Share Repurchase Program Expansion

  • The share repurchase program was upsized from US\$3 billion to US\$5 billion and extended to August 31, 2028, reflecting strong management confidence in the company’s long-term prospects.
  • Weighted voting rights (WVR) were adjusted in compliance with Hong Kong Stock Exchange rules, with a corresponding reduction in Class B ordinary shares to maintain the proportion of WVR shares.
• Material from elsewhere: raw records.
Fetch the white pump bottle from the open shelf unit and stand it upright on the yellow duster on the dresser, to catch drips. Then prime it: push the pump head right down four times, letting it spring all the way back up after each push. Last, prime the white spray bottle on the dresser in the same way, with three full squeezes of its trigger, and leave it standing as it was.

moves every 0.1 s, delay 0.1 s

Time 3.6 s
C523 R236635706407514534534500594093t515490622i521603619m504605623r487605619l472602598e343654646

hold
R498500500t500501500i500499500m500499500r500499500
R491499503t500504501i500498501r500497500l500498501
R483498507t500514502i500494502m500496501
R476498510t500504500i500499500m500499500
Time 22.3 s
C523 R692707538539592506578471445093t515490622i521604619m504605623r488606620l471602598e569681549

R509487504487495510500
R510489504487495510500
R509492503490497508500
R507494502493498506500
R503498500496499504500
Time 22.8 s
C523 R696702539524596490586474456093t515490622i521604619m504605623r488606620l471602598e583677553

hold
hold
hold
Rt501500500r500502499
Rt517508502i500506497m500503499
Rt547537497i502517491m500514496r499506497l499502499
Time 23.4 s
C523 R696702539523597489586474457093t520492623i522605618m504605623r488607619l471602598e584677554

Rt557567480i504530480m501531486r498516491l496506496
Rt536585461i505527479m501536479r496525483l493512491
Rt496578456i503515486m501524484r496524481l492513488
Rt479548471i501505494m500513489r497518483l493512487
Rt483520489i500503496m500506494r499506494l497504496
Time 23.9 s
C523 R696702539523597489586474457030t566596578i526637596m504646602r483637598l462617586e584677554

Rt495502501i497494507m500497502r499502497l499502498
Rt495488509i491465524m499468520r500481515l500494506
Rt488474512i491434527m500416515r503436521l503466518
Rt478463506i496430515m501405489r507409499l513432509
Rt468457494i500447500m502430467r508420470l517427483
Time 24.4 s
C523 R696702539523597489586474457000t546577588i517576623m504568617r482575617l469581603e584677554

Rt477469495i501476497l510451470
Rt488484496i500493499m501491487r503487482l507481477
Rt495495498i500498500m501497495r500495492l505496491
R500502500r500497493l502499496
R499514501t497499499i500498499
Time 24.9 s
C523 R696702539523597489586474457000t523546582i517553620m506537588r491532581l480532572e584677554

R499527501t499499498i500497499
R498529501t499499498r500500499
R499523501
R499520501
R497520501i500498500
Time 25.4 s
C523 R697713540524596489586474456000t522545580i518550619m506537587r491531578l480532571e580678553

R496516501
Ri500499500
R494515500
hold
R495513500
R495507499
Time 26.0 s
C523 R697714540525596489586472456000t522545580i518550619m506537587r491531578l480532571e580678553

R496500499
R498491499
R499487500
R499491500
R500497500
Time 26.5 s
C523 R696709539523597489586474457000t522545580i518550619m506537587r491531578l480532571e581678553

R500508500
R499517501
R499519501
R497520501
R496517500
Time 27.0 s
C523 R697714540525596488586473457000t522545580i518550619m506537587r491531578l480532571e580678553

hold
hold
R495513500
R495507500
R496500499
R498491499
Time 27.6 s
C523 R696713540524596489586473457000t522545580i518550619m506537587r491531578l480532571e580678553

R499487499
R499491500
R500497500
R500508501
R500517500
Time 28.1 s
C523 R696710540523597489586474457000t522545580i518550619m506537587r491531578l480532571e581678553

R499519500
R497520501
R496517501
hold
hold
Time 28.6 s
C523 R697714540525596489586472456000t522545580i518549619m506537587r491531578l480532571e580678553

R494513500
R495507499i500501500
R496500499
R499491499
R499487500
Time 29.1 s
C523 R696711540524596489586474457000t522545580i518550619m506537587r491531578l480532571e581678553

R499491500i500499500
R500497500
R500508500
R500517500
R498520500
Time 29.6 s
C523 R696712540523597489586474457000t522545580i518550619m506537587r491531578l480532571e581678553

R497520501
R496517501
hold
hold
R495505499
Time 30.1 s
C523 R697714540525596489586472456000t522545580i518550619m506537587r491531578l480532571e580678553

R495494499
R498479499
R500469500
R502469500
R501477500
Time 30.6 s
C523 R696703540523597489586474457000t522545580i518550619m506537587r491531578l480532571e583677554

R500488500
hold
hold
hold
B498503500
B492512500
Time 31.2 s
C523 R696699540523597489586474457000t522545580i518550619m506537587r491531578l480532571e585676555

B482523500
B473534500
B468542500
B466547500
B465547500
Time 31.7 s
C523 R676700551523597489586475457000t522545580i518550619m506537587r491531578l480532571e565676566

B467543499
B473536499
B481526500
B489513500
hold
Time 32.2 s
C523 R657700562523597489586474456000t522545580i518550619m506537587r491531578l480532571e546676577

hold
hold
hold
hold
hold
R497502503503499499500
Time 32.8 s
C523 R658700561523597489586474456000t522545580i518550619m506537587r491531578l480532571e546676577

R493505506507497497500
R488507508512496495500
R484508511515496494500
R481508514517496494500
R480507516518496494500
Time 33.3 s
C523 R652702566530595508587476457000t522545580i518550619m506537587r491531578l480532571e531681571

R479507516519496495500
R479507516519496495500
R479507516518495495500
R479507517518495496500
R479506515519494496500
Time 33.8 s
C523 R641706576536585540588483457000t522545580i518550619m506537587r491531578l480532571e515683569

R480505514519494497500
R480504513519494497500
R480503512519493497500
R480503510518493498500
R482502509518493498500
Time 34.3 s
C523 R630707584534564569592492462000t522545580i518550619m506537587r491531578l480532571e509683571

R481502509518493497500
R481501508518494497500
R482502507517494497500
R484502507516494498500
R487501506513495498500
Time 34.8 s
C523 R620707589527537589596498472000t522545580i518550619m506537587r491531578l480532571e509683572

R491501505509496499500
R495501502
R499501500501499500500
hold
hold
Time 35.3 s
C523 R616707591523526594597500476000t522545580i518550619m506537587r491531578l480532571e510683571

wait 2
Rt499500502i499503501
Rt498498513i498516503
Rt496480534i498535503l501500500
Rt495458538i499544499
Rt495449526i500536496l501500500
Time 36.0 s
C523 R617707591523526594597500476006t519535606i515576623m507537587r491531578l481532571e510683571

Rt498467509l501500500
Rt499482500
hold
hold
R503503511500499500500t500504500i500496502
Key Risks and Considerations

  • Macroeconomic and Industry Risks: The Chinese housing market remains volatile, with declining GTVs in both existing and new home segments.
  • Receivables Risk: Prolonged credit terms to real estate developers pose collection risks, though the company has implemented measures such as the “Commission in Advance” model and maintains low accounts receivable turnover days.
  • Foreign Exchange Exposure: Most revenues and costs are RMB-denominated; RMB appreciated 4.2% against USD in 2025, which could affect cross-border payouts and valuations.
  • Interest Rate Risk: Most borrowings are RMB-denominated with a mix of fixed and floating rates; no material risk exposure identified.
  • Regulatory and Corporate Governance: The company complies with the Corporate Governance Code and maintains a unified CEO and Chairman structure, which may be viewed as a deviation from best practices but is justified by the company for effective leadership.

Outlook for 2026

  • Beike will continue shifting its service model toward decision-support, deepen AI integration, and focus on operational efficiency and profitability across core and new business lines.
  • Prudent capital allocation and ongoing share repurchases are expected to support long-term shareholder value.
  • The company notes that AI technology will be a core driver of future competitiveness, enabling scalable delivery of professional services and improved operational efficiency.

Potential Price-Sensitive Information

  • Shareholder returns remain elevated: Aggressive share repurchases and a sizeable dividend payout, especially the program upsize and extension, may provide support to share price.
  • Resilient revenues and improved margins in several segments (despite industry-wide GTV pressure) are positive indicators.
  • Significant reduction in net income and cash from operations may raise concerns about medium-term growth and profitability, especially given macro uncertainty in China’s property sector.
  • ESG upgrades and digitalization initiatives could attract ESG-focused investors and may positively impact valuation multiples.
  • Expansion of AI initiatives and the Beihaojia C2M platform may be seen as a strategic pivot to technology-driven growth.

Other Noteworthy Items

  • Board and management express confidence in the long-term strategy, as reflected in capital allocation and share repurchase decisions.
  • No significant acquisitions or disposals during the period.
  • Dividend policy remains at the discretion of the board, subject to Cayman Islands law and shareholder approval.
  • Audit for FY2025 is still in progress; reported financials are unaudited and subject to change.

Disclaimer: This article is a summary and analysis of KE Holdings Inc.’s unaudited FY2025 annual results announcement. It is for informational purposes only and does not constitute investment advice. All financial figures are unaudited and may be subject to change. Investors should refer to the official filings and consult their own advisors before making any investment decisions. The company’s results and outlook are subject to various risks, including macroeconomic, regulatory, operational, and market risks. The author and publisher accept no liability for actions taken based on this content.